I typically make my mac and cheese on the lighter side, because I don’t have a tolerance for really rich food. I used skim milk because that’s what I had, which left room for plenty of full fat shredded cheddar. To me, the cheese makes more of a difference so I always use the real deal.
I used whole wheat elbow pasta in this dish for added nutrition and fiber, but you can certainly use your favorite pasta.
This Butternut Squash Mac and Cheese is creamy, slightly sweet and has plenty of fall flair. It’s living proof that veggies have a place in mac and cheese. 🙂
More butternut squash recipes you’ll love:
Butternut squash pie by House of Yumm
For the homemade butternut squash puree (or use canned puree):
- 1 tablespoon extra virgin olive oil
- 1 small butternut squash (or use 1 package cubed butternut squash, or canned puree)*
For the mac and cheese:
- 8 ounces whole wheat elbow macaroni or your favorite pasta
- 2 tablespoons unsalted butter
- 2 tablespoons all purpose flour
- 2 cups milk (I used low fat)
- 2 cups grated mild cheddar cheese*, divided
- 1/2 cup butternut squash puree
- salt and pepper, to taste
- 1 cup panko breadcrumbs
Roast the butternut squash:
- Preheat the oven to 400 degrees. Place a sheet of aluminum foil on a large rimmed baking sheet. Cut the top and bottom off of the butternut squash, then stand the squash upright on a cutting board. Cut in half from the top down, then scoop out the seeds. Brush with the olive oil, some salt and pepper, and place cut side down on the prepared baking sheet.

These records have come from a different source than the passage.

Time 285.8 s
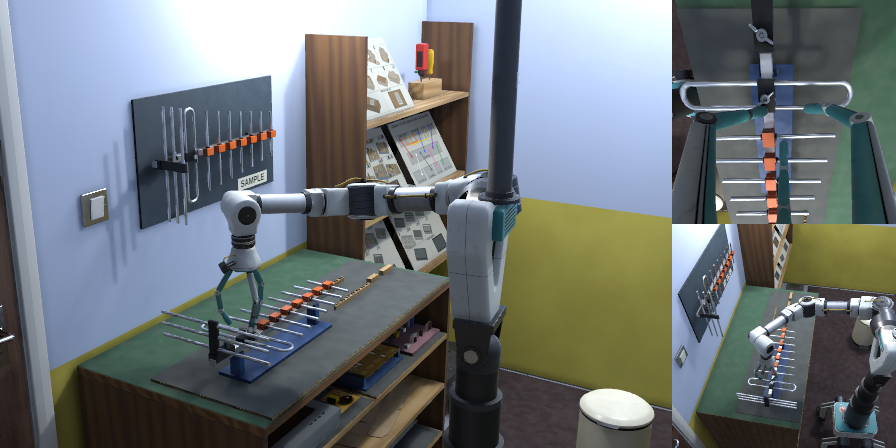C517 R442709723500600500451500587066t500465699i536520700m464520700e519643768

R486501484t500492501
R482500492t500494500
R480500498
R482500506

- Roast for 30-45 minutes or until tender.
- When cool enough to handle, remove the peel from the squash and place the flesh in the bowl of a food processor, pureeing in two batches if necessary. Process until smooth and set aside.
Prepare the mac and cheese:
- Cook the elbow macaroni according to package instructions, then drain.
- While the pasta cooks, heat the butter in a large sauce pan over medium heat. Once melted, sprinkle in the flour and whisk constantly until it's golden brown and bubbly and smells like shortbread, about 1 minute. Remove from heat and add about 1/3 of the milk in a slow steady stream while whisking constantly until the mixture resembles a smooth paste. Whisk in the remaining milk until smooth, and place back over medium heat. Whisk the mixture constantly to prevent burning, and cook until thickened and boiling, about 5-10 minutes longer.
- Remove from heat and stir in the 1 1/2 cups of cheese and butternut squash puree. Add salt and pepper to taste, then add the pasta and stir until combined.
- Place in a greased 8x8" casserole dish and sprinkle with the breadcrumbs and top with the remaining 1/2 cup of cheese.
- Bake until bubbly and golden brown, about 20-30 minutes. If the top browns too quickly, cover with foil greased with cooking spray to prevent sticking. Serve and enjoy!
- I've found canned butternut squash puree at Whole Foods and Trader Joe's stores.
- I used mild cheddar cheese because that's what I had on hand, but fontina, gruyere, white cheddar and many other cheeses would also work well in this recipe.
- If baking in gratin dishes as shown in the photos here, baking time is only 15 minutes or until golden and bubbly.
Amount Per Serving: Calories: 549Total Fat: 23gSaturated Fat: 12gTrans Fat: 0gUnsaturated Fat: 9gCholesterol: 57mgSodium: 494mgCarbohydrates: 65gFiber: 9gSugar: 3gProtein: 24g
Nutrition information is mean to be an estimate only. The numbers will vary based on the quantity consumed, brands used and substitutions that are made.